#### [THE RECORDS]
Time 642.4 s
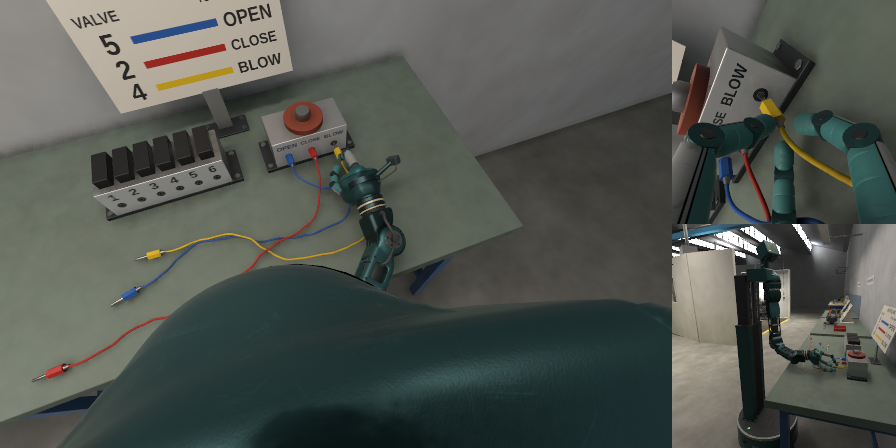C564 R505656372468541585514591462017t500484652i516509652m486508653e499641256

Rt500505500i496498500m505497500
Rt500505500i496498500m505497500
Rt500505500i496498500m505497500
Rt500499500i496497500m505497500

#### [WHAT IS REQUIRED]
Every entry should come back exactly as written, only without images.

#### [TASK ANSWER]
Time 642.4 s
C564 R505656372468541585514591462017t500484652i516509652m486508653e499641256

Rt500505500i496498500m505497500
Rt500505500i496498500m505497500
Rt500505500i496498500m505497500
Rt500499500i496497500m505497500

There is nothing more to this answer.